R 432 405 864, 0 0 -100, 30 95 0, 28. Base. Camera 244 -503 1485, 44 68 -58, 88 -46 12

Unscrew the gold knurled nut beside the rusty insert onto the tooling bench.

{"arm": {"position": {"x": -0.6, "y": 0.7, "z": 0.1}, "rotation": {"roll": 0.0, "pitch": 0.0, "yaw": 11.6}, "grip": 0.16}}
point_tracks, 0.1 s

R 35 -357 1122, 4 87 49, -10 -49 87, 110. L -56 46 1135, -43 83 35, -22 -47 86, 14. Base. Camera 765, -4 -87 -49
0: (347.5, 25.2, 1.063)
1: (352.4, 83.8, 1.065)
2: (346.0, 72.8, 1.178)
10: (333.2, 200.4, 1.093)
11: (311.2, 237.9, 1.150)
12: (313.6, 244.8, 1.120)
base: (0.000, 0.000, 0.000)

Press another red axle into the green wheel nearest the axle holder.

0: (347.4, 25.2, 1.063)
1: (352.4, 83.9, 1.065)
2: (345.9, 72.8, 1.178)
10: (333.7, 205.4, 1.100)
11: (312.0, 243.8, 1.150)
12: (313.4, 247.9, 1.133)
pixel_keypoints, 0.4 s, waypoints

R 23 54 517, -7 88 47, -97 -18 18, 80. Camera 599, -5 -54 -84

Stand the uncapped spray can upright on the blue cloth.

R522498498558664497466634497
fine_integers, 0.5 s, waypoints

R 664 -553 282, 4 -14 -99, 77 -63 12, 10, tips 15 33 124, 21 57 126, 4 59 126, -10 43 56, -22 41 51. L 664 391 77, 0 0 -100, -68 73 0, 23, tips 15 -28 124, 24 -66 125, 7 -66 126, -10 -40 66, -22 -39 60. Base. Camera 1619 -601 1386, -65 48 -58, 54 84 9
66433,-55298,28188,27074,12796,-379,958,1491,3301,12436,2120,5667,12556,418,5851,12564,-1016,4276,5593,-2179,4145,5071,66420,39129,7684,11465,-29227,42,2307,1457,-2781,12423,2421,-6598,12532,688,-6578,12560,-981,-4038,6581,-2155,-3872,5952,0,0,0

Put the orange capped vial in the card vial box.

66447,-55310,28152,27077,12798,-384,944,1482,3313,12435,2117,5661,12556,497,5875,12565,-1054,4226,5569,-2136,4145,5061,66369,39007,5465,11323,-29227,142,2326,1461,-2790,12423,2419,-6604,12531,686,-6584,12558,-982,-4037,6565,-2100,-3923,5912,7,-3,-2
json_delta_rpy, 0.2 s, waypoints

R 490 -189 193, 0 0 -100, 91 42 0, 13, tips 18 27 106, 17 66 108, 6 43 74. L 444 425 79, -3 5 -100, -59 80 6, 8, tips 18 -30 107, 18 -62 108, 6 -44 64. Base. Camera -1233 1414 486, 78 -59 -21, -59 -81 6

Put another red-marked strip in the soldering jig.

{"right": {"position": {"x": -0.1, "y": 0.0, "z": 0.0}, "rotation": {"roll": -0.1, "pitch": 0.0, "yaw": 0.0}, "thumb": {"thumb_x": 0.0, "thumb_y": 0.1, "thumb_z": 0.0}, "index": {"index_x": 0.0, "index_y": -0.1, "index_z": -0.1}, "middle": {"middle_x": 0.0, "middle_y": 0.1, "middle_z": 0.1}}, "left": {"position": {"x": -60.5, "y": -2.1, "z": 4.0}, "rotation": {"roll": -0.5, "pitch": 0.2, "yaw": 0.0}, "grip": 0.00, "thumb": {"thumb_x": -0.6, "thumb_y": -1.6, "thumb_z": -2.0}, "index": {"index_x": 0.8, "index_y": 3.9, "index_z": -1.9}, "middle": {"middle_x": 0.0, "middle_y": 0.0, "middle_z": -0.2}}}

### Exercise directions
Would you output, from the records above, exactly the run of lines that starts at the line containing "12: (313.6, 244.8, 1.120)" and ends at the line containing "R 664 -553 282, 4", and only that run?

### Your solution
12: (313.6, 244.8, 1.120)
base: (0.000, 0.000, 0.000)

Press another red axle into the green wheel nearest the axle holder.

0: (347.4, 25.2, 1.063)
1: (352.4, 83.9, 1.065)
2: (345.9, 72.8, 1.178)
10: (333.7, 205.4, 1.100)
11: (312.0, 243.8, 1.150)
12: (313.4, 247.9, 1.133)
pixel_keypoints, 0.4 s, waypoints

R 23 54 517, -7 88 47, -97 -18 18, 80. Camera 599, -5 -54 -84

Stand the uncapped spray can upright on the blue cloth.

R522498498558664497466634497
fine_integers, 0.5 s, waypoints

R 664 -553 282, 4 -14 -99, 77 -63 12, 10, tips 15 33 124, 21 57 126, 4 59 126, -10 43 56, -22 41 51. L 664 391 77, 0 0 -100, -68 73 0, 23, tips 15 -28 124, 24 -66 125, 7 -66 126, -10 -40 66, -22 -39 60. Base. Camera 1619 -601 1386, -65 48 -58, 54 84 9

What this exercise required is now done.